Da Leinen empfindlich auf Reibung reagiert, sollte man den Schonwaschgang mit maximal 600 Umdrehungen pro Minute einstellen. Bunte Leinen-Bettwäsche kann man bis 40 Grad, weiße bis 60 Grad (in Ausnahmen bis 95 Grad) waschen. Wichtig ist, Bunt- oder Feinwaschmittel ohne Bleichzusätze zu verwenden.

Mikrofaser- Bettwäsche

MIKROFASER-BETTWÄSCHE WASCHEN

Um die feinen Fasern nicht zu zerstören, sollte man Mikrofaser-Bettwäsche bis 60 Grad mit Spezialwaschmittel für Mikrofaser oder Feinwaschmittel waschen. Wichtig: keinen Weichspüler verwenden!
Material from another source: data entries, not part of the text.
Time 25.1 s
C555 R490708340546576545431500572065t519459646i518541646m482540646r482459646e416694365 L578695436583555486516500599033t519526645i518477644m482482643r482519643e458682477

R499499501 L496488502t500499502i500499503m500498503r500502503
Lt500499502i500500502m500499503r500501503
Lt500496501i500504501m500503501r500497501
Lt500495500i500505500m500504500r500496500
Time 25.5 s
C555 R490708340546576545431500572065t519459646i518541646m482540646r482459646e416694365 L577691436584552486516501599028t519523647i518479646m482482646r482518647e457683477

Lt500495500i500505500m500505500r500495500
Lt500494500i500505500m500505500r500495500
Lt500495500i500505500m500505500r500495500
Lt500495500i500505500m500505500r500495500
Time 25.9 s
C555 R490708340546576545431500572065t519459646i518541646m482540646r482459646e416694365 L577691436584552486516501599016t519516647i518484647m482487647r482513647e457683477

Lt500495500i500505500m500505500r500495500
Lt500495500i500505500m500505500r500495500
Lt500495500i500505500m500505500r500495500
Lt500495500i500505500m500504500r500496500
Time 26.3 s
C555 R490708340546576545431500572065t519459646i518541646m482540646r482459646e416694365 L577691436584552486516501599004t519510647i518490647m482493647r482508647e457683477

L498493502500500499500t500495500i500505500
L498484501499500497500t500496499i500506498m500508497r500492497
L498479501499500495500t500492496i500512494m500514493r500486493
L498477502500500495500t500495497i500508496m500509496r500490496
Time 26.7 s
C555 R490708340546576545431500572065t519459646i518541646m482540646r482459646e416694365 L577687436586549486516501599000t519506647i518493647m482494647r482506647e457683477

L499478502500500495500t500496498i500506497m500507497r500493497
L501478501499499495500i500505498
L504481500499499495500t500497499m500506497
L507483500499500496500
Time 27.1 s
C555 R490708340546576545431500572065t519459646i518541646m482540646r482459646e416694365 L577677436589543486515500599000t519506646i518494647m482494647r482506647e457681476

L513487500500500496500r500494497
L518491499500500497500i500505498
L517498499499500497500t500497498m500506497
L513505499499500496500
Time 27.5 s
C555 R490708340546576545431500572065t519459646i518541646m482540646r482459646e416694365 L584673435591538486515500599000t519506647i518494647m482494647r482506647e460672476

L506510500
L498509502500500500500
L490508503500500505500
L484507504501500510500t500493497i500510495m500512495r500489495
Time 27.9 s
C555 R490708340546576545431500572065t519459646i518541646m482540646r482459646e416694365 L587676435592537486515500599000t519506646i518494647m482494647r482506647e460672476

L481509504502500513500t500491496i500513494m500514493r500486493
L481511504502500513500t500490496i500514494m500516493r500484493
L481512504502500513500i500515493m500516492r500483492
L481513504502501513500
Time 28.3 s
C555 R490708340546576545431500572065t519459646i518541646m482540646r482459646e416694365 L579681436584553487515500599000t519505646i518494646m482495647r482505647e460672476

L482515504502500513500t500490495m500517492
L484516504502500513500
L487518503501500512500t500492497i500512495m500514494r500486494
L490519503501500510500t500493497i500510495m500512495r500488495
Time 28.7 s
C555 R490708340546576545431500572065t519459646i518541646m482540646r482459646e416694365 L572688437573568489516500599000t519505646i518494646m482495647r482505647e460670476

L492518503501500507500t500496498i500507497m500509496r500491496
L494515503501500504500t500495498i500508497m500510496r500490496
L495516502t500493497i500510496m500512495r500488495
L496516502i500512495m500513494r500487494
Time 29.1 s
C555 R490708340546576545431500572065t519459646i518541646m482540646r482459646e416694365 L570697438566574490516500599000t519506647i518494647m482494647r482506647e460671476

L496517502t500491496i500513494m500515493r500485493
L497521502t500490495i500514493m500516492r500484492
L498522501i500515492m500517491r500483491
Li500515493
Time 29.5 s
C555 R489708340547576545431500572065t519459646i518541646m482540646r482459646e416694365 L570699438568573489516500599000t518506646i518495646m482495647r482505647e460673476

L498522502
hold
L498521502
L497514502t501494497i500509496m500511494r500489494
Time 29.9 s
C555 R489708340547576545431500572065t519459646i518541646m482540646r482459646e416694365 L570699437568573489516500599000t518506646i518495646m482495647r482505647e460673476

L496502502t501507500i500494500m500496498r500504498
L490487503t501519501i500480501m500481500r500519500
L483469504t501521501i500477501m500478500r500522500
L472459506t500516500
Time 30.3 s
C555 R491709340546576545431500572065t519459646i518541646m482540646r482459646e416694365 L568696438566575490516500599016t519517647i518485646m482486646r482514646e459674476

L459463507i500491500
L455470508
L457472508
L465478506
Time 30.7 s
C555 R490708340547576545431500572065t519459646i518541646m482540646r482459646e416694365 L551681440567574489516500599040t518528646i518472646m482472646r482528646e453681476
Obwohl das Koch- und Buntwäscheprogramm ausreicht, haben manche modernen Waschmaschinen ein eigenes Mikrofaser-Programm.


Bettwäsche trocknen & bügeln

Nach dem Bettwäsche-Waschen wird sie am besten an der Luft getrocknet – das schont sowohl das Gewebe als auch die Umwelt. Baumwolle, Satin und Leinen sind grundsätzlich trocknergeeignet, Mikrofaser und Seide hingegen nicht. Viele Bettwäschearten sind mittlerweile (weitgehend) bügelfrei, doch wer komplett knitterfreie Bettwäsche bevorzugt, muss immer noch zum Bügeleisen greifen. Wer die Bettwäsche auf links bügelt, hat sie später passend fürs Beziehen parat.